This site is run by Mike Caulfield. My current work focuses on how students and citizens can use AI as a tool for reasoning and critical thinking, learning to tap into the power of LLMs to discover and contextualize evidence, and to model and critique arguments. He is currently manager of Academic and Collaborative Technology at University of Washington Bothell.
I’ve spent more than a decade working on how to use search to contextualize artifacts, events, and claims. With Sam Wineburg I wrote the definitive book on using internet search for sensemaking (University of Chicago Press, endorsed by Maria Ressa, who won the Nobel Prize for her advocacy of press freedom). There are features delivered on every Google search result that are inspired by my work. My SIFT method is used in hundreds of universities, and over the past decade has become one of two primary ways that information literacy in taught in U.S. universities and around much of the world, and the Google Super Searchers curriculum I co-developed with Google has been translated into a dozen languages and is one of the most successful information literacy initiatives in history. (See an example here from India, where over 11,000 educators have taken the training, here from the ALA/PLA, here for an example from Portugal).

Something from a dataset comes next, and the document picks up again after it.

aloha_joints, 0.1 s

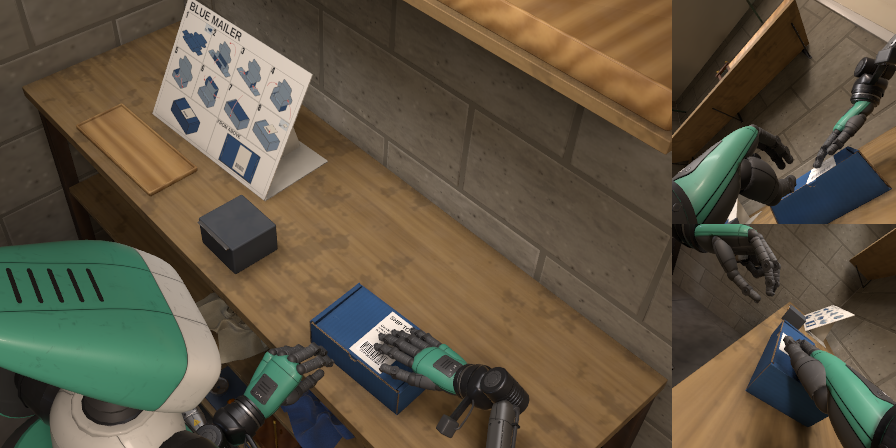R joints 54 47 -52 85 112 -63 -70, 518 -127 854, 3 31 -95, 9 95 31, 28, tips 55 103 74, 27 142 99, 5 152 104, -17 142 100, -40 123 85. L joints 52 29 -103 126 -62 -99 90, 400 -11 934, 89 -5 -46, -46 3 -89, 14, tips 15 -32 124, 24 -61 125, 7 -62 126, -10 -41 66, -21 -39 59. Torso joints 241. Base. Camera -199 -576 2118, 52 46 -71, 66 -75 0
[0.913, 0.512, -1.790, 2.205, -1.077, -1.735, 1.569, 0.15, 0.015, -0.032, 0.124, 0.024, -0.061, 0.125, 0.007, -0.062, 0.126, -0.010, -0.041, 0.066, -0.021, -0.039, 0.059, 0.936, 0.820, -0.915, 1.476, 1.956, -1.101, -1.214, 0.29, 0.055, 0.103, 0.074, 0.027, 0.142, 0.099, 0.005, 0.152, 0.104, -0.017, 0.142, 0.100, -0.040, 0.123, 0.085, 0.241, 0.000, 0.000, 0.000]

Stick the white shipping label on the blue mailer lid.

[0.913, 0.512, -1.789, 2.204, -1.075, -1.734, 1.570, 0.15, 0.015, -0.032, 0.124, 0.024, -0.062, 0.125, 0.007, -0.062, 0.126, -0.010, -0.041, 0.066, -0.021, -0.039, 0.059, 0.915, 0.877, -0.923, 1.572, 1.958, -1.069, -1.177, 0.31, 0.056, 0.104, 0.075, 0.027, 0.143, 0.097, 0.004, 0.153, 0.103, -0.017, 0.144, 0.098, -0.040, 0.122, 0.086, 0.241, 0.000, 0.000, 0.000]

I am also the considered the founder of the digital gardening movement, and my work with Ward Cunningham on federated wiki (and my writing and talks about it) has been credited by the founders of Notion and Roam as inspiring their work, and was a major impetus behind the “re-wikification” of the personal knowledge management space in the mid-2010s.

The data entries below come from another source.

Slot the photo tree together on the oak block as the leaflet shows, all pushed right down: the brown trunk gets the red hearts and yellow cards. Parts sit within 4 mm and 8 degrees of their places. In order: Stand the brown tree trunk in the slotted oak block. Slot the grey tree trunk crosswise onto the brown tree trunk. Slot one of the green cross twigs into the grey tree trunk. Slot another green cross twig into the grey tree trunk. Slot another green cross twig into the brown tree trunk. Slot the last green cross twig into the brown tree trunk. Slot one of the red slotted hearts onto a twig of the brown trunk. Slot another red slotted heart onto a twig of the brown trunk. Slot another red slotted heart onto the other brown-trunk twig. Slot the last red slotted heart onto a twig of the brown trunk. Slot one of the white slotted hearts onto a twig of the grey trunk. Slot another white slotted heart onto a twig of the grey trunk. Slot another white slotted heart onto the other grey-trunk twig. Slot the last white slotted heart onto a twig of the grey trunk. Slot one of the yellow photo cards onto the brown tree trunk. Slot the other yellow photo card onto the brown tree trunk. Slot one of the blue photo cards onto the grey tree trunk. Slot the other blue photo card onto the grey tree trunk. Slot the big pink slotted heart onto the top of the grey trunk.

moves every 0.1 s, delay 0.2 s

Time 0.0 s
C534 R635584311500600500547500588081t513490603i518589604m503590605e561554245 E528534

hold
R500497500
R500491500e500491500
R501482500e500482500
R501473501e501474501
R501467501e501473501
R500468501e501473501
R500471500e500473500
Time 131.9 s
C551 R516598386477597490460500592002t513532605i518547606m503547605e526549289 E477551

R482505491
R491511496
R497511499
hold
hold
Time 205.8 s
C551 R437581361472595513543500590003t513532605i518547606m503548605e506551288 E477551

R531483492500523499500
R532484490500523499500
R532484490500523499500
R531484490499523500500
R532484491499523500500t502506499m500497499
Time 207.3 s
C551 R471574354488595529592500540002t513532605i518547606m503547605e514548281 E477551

You can find me on LinkedIn, Substack, and Bluesky. Inquires about keynotes and consultations can be sent to caulfield.mike@gmail.com, but for the fastest response please ping me either at LinkedIn or Bluesky.
My work has been covered by The New York Times, the Chronicle of Higher Education, NPR, The Wall Street Journal, USA Today, and the MIT Technology Review. My recent essay in The Atlantic outlines my current vision for AI.